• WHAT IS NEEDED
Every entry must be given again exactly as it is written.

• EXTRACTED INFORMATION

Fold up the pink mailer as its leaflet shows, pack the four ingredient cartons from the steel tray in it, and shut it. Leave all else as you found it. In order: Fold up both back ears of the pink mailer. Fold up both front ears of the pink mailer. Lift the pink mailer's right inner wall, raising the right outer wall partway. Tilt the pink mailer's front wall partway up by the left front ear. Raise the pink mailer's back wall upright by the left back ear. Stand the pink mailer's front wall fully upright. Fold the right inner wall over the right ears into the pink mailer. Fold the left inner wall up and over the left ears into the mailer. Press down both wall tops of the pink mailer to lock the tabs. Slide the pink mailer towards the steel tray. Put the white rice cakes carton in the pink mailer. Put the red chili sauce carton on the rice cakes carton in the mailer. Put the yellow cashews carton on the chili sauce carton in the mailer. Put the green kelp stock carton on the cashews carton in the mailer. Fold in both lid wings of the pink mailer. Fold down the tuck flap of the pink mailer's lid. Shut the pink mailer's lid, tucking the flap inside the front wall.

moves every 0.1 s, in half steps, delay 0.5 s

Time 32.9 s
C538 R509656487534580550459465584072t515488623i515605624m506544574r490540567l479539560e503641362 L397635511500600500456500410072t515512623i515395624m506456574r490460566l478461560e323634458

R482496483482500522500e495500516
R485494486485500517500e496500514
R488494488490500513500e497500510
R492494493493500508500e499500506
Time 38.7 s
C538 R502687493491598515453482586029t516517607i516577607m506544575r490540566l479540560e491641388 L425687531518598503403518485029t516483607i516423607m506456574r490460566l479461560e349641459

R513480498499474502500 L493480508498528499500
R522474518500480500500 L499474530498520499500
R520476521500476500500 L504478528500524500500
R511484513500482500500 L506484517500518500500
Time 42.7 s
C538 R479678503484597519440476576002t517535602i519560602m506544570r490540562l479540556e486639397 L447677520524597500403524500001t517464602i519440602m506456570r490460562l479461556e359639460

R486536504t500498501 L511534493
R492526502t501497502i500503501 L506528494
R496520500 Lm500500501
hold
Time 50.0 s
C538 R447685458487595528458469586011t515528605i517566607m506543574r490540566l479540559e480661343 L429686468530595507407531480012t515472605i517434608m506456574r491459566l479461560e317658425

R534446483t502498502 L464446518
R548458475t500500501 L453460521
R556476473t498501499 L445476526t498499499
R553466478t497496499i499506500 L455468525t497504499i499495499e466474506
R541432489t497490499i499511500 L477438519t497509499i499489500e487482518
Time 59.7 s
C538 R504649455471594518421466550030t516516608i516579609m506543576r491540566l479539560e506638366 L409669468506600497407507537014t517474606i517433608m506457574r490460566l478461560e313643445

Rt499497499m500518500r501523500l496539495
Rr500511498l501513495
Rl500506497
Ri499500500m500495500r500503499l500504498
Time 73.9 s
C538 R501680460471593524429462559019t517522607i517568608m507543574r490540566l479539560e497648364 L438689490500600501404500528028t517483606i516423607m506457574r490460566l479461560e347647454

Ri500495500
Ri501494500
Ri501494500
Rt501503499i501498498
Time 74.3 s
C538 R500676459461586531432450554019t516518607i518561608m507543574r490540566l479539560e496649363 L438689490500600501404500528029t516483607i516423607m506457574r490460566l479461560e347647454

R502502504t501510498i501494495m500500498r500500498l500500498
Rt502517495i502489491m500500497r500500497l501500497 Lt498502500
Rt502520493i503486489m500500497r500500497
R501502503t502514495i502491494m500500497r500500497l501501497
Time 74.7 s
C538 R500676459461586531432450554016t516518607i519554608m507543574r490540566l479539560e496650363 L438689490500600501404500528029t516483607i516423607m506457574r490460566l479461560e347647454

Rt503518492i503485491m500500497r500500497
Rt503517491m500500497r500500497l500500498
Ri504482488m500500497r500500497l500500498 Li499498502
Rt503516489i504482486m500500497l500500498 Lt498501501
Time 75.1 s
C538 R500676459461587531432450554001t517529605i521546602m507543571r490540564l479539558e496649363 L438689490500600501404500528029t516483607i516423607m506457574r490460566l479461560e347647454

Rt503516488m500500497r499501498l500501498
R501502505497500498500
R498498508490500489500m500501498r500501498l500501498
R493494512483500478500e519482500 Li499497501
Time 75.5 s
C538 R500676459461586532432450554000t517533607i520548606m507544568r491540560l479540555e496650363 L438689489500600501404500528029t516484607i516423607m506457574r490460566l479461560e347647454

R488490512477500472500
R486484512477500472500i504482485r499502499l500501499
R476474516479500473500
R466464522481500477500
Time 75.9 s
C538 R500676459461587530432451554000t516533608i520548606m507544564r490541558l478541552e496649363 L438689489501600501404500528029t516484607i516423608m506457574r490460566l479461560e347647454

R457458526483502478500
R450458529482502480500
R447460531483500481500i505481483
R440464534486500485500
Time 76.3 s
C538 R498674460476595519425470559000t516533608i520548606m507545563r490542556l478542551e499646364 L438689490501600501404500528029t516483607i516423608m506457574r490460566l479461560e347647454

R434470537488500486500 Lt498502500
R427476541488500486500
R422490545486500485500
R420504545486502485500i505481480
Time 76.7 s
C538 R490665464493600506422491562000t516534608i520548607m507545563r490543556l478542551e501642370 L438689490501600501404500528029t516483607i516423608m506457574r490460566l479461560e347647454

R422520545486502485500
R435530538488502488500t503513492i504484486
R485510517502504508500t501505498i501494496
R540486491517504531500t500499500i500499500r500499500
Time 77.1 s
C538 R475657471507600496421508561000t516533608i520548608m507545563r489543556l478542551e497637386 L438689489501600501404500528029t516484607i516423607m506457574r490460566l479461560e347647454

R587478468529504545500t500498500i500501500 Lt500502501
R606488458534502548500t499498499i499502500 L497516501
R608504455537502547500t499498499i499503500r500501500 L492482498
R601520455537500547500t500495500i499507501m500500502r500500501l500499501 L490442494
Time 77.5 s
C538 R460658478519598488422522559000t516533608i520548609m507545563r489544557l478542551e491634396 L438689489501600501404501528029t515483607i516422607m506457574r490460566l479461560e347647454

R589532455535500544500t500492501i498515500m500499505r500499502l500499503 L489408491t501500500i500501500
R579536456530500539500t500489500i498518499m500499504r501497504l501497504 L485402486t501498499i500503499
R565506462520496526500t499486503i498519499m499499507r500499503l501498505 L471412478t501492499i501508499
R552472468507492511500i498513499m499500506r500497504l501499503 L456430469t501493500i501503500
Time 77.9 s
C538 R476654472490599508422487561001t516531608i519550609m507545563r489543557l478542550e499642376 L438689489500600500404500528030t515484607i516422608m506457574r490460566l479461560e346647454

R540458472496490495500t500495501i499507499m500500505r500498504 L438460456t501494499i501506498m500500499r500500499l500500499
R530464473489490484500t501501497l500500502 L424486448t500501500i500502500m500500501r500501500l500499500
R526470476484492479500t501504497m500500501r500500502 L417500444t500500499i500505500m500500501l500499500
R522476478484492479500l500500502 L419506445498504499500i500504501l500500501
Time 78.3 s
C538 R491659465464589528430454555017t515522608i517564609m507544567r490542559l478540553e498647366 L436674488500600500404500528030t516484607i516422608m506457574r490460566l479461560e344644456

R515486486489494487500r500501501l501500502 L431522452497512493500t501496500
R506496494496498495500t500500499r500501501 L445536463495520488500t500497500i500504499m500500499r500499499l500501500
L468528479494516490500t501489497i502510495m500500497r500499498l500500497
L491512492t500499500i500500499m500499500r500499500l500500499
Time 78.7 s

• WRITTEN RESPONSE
Fold up the pink mailer as its leaflet shows, pack the four ingredient cartons from the steel tray in it, and shut it. Leave all else as you found it. In order: Fold up both back ears of the pink mailer. Fold up both front ears of the pink mailer. Lift the pink mailer's right inner wall, raising the right outer wall partway. Tilt the pink mailer's front wall partway up by the left front ear. Raise the pink mailer's back wall upright by the left back ear. Stand the pink mailer's front wall fully upright. Fold the right inner wall over the right ears into the pink mailer. Fold the left inner wall up and over the left ears into the mailer. Press down both wall tops of the pink mailer to lock the tabs. Slide the pink mailer towards the steel tray. Put the white rice cakes carton in the pink mailer. Put the red chili sauce carton on the rice cakes carton in the mailer. Put the yellow cashews carton on the chili sauce carton in the mailer. Put the green kelp stock carton on the cashews carton in the mailer. Fold in both lid wings of the pink mailer. Fold down the tuck flap of the pink mailer's lid. Shut the pink mailer's lid, tucking the flap inside the front wall.

moves every 0.1 s, in half steps, delay 0.5 s

Time 32.9 s
C538 R509656487534580550459465584072t515488623i515605624m506544574r490540567l479539560e503641362 L397635511500600500456500410072t515512623i515395624m506456574r490460566l478461560e323634458

R482496483482500522500e495500516
R485494486485500517500e496500514
R488494488490500513500e497500510
R492494493493500508500e499500506
Time 38.7 s
C538 R502687493491598515453482586029t516517607i516577607m506544575r490540566l479540560e491641388 L425687531518598503403518485029t516483607i516423607m506456574r490460566l479461560e349641459

R513480498499474502500 L493480508498528499500
R522474518500480500500 L499474530498520499500
R520476521500476500500 L504478528500524500500
R511484513500482500500 L506484517500518500500
Time 42.7 s
C538 R479678503484597519440476576002t517535602i519560602m506544570r490540562l479540556e486639397 L447677520524597500403524500001t517464602i519440602m506456570r490460562l479461556e359639460

R486536504t500498501 L511534493
R492526502t501497502i500503501 L506528494
R496520500 Lm500500501
hold
Time 50.0 s
C538 R447685458487595528458469586011t515528605i517566607m506543574r490540566l479540559e480661343 L429686468530595507407531480012t515472605i517434608m506456574r491459566l479461560e317658425

R534446483t502498502 L464446518
R548458475t500500501 L453460521
R556476473t498501499 L445476526t498499499
R553466478t497496499i499506500 L455468525t497504499i499495499e466474506
R541432489t497490499i499511500 L477438519t497509499i499489500e487482518
Time 59.7 s
C538 R504649455471594518421466550030t516516608i516579609m506543576r491540566l479539560e506638366 L409669468506600497407507537014t517474606i517433608m506457574r490460566l478461560e313643445

Rt499497499m500518500r501523500l496539495
Rr500511498l501513495
Rl500506497
Ri499500500m500495500r500503499l500504498
Time 73.9 s
C538 R501680460471593524429462559019t517522607i517568608m507543574r490540566l479539560e497648364 L438689490500600501404500528028t517483606i516423607m506457574r490460566l479461560e347647454

Ri500495500
Ri501494500
Ri501494500
Rt501503499i501498498
Time 74.3 s
C538 R500676459461586531432450554019t516518607i518561608m507543574r490540566l479539560e496649363 L438689490500600501404500528029t516483607i516423607m506457574r490460566l479461560e347647454

R502502504t501510498i501494495m500500498r500500498l500500498
Rt502517495i502489491m500500497r500500497l501500497 Lt498502500
Rt502520493i503486489m500500497r500500497
R501502503t502514495i502491494m500500497r500500497l501501497
Time 74.7 s
C538 R500676459461586531432450554016t516518607i519554608m507543574r490540566l479539560e496650363 L438689490500600501404500528029t516483607i516423607m506457574r490460566l479461560e347647454

Rt503518492i503485491m500500497r500500497
Rt503517491m500500497r500500497l500500498
Ri504482488m500500497r500500497l500500498 Li499498502
Rt503516489i504482486m500500497l500500498 Lt498501501
Time 75.1 s
C538 R500676459461587531432450554001t517529605i521546602m507543571r490540564l479539558e496649363 L438689490500600501404500528029t516483607i516423607m506457574r490460566l479461560e347647454

Rt503516488m500500497r499501498l500501498
R501502505497500498500
R498498508490500489500m500501498r500501498l500501498
R493494512483500478500e519482500 Li499497501
Time 75.5 s
C538 R500676459461586532432450554000t517533607i520548606m507544568r491540560l479540555e496650363 L438689489500600501404500528029t516484607i516423607m506457574r490460566l479461560e347647454

R488490512477500472500
R486484512477500472500i504482485r499502499l500501499
R476474516479500473500
R466464522481500477500
Time 75.9 s
C538 R500676459461587530432451554000t516533608i520548606m507544564r490541558l478541552e496649363 L438689489501600501404500528029t516484607i516423608m506457574r490460566l479461560e347647454

R457458526483502478500
R450458529482502480500
R447460531483500481500i505481483
R440464534486500485500
Time 76.3 s
C538 R498674460476595519425470559000t516533608i520548606m507545563r490542556l478542551e499646364 L438689490501600501404500528029t516483607i516423608m506457574r490460566l479461560e347647454

R434470537488500486500 Lt498502500
R427476541488500486500
R422490545486500485500
R420504545486502485500i505481480
Time 76.7 s
C538 R490665464493600506422491562000t516534608i520548607m507545563r490543556l478542551e501642370 L438689490501600501404500528029t516483607i516423608m506457574r490460566l479461560e347647454

R422520545486502485500
R435530538488502488500t503513492i504484486
R485510517502504508500t501505498i501494496
R540486491517504531500t500499500i500499500r500499500
Time 77.1 s
C538 R475657471507600496421508561000t516533608i520548608m507545563r489543556l478542551e497637386 L438689489501600501404500528029t516484607i516423607m506457574r490460566l479461560e347647454

R587478468529504545500t500498500i500501500 Lt500502501
R606488458534502548500t499498499i499502500 L497516501
R608504455537502547500t499498499i499503500r500501500 L492482498
R601520455537500547500t500495500i499507501m500500502r500500501l500499501 L490442494
Time 77.5 s
C538 R460658478519598488422522559000t516533608i520548609m507545563r489544557l478542551e491634396 L438689489501600501404501528029t515483607i516422607m506457574r490460566l479461560e347647454

R589532455535500544500t500492501i498515500m500499505r500499502l500499503 L489408491t501500500i500501500
R579536456530500539500t500489500i498518499m500499504r501497504l501497504 L485402486t501498499i500503499
R565506462520496526500t499486503i498519499m499499507r500499503l501498505 L471412478t501492499i501508499
R552472468507492511500i498513499m499500506r500497504l501499503 L456430469t501493500i501503500
Time 77.9 s
C538 R476654472490599508422487561001t516531608i519550609m507545563r489543557l478542550e499642376 L438689489500600500404500528030t515484607i516422608m506457574r490460566l479461560e346647454

R540458472496490495500t500495501i499507499m500500505r500498504 L438460456t501494499i501506498m500500499r500500499l500500499
R530464473489490484500t501501497l500500502 L424486448t500501500i500502500m500500501r500501500l500499500
R526470476484492479500t501504497m500500501r500500502 L417500444t500500499i500505500m500500501l500499500
R522476478484492479500l500500502 L419506445498504499500i500504501l500500501
Time 78.3 s
C538 R491659465464589528430454555017t515522608i517564609m507544567r490542559l478540553e498647366 L436674488500600500404500528030t516484607i516422608m506457574r490460566l479461560e344644456

R515486486489494487500r500501501l501500502 L431522452497512493500t501496500
R506496494496498495500t500500499r500501501 L445536463495520488500t500497500i500504499m500500499r500499499l500501500
L468528479494516490500t501489497i502510495m500500497r500499498l500500497
L491512492t500499500i500500499m500499500r500499500l500500499
Time 78.7 s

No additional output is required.